CAPITULO 14

Manning cerró la puerta tras él y se quedó en la parte posterior de la cabina de mando. Tad Elliot le saludó con la cabeza, pero no habló. El ambiente era calmado, pero tenso. Beemish miraba por el parabrisas. Will Albertson hacía lo mismo. Hal Wexler se hallaba sentado en el asiento del observador, detrás de Beemish.

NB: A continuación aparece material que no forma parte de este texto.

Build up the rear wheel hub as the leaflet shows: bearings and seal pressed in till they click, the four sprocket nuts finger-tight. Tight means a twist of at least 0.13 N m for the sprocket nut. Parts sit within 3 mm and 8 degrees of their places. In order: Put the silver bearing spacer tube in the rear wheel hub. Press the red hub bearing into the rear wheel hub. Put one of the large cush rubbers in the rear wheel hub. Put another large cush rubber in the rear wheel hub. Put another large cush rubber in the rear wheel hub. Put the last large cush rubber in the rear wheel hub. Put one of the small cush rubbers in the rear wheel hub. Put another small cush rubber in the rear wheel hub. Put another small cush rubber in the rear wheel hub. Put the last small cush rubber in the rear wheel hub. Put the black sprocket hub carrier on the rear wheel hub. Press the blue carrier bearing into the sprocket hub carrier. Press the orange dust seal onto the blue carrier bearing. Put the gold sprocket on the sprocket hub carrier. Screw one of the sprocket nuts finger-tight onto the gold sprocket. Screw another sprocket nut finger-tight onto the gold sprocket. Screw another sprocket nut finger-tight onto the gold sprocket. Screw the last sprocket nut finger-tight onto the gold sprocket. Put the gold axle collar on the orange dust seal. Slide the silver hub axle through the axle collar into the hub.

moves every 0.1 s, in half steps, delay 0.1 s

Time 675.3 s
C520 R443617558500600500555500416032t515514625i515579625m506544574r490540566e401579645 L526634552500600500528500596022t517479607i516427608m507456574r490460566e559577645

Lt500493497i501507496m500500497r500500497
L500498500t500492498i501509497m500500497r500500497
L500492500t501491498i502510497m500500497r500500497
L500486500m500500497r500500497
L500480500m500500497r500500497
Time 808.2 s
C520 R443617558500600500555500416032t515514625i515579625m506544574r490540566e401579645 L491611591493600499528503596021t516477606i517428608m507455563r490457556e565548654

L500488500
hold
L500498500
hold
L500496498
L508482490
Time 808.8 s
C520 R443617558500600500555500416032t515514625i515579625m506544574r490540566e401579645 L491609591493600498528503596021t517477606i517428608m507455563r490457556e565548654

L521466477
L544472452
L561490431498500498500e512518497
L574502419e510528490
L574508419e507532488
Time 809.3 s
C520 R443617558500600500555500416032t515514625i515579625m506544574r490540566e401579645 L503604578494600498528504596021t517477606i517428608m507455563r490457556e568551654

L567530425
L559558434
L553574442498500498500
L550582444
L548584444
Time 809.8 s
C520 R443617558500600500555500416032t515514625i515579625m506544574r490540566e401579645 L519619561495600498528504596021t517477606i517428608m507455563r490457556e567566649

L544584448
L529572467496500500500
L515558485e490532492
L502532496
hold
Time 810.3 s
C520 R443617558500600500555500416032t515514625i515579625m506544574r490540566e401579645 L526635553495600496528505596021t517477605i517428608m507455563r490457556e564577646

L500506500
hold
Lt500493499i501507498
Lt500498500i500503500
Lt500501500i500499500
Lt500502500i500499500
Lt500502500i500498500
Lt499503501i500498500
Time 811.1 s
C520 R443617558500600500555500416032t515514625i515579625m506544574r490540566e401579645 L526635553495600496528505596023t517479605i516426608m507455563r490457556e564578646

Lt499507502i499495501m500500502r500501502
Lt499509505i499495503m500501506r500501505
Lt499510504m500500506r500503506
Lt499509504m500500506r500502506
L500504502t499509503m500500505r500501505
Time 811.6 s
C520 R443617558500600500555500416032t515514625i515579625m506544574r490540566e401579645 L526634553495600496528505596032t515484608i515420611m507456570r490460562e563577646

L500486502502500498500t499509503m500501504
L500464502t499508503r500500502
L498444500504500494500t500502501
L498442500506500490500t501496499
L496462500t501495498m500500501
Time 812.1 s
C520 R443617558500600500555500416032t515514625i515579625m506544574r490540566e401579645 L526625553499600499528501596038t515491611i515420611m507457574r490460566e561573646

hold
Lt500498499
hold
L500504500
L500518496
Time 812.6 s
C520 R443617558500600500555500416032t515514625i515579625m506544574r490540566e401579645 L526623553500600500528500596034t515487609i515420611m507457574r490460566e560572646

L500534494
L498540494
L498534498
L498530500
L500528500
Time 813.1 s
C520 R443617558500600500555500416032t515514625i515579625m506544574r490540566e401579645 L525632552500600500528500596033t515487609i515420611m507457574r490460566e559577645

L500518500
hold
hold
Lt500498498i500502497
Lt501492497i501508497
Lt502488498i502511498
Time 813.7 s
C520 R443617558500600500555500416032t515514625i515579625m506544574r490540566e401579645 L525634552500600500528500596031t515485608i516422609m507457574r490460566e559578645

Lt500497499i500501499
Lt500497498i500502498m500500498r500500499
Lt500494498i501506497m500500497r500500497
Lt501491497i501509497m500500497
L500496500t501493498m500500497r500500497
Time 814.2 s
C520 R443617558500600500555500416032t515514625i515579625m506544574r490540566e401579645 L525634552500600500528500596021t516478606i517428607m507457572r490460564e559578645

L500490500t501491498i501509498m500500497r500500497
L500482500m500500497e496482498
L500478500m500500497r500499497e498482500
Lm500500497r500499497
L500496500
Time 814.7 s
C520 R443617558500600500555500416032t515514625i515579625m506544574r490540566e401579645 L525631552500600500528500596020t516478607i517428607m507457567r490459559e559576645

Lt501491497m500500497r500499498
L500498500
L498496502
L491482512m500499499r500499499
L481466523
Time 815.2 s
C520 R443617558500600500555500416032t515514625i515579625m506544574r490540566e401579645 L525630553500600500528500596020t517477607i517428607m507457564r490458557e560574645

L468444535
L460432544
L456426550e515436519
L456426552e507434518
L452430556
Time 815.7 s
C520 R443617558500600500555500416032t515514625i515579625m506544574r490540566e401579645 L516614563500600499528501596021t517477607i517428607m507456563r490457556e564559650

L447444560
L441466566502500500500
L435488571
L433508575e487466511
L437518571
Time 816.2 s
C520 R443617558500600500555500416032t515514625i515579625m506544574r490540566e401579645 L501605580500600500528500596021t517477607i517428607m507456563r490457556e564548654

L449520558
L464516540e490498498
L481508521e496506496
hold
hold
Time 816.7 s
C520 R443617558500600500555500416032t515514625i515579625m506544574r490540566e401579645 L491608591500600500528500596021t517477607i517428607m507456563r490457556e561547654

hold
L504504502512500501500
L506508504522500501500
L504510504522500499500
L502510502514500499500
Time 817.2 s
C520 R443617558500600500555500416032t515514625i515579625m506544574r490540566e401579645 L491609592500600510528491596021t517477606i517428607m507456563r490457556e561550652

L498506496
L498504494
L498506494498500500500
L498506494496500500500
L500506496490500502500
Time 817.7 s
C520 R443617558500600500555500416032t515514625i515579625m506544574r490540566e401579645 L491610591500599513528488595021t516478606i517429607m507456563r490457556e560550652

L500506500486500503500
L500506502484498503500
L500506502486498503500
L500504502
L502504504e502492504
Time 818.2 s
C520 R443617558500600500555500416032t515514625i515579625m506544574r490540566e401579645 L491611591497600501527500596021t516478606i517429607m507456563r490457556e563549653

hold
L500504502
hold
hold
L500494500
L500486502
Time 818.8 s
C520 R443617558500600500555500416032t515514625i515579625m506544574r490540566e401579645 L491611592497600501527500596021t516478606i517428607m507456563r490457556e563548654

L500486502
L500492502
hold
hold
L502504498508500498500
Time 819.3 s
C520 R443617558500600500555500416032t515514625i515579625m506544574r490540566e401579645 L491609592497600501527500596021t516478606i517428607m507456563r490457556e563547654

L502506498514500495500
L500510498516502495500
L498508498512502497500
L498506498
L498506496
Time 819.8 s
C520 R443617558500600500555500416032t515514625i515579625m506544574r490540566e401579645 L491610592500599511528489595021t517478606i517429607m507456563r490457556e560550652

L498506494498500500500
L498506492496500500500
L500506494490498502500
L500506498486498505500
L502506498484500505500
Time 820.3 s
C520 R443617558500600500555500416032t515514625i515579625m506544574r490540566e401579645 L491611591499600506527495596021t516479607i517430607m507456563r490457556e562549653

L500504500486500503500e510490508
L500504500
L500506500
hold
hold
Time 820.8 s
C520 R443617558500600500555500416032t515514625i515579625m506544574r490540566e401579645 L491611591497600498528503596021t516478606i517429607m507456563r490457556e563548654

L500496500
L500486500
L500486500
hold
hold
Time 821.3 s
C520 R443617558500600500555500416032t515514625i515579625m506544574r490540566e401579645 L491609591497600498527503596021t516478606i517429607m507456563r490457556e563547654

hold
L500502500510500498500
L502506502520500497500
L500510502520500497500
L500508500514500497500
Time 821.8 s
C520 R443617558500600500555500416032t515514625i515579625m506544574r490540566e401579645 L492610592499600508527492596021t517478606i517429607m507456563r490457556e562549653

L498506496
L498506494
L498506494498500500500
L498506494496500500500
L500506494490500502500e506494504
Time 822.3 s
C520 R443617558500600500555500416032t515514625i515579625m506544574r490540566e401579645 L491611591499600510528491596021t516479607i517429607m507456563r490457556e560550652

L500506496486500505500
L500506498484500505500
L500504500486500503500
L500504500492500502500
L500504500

Se puso de pie al entrar Manning.

—Hola, Duncan. Bienvenido a la fiesta. —Se sonrió sin humor. —¿Qué hay de nuevo?

—Quería hablar con Frank. Tengo una idea.

Beemish se volvió.

—Oh, es usted, Manning.

Manning se sentó en el lugar del observador y dijo,

—Frank, creo que hay una forma de salir de ésta.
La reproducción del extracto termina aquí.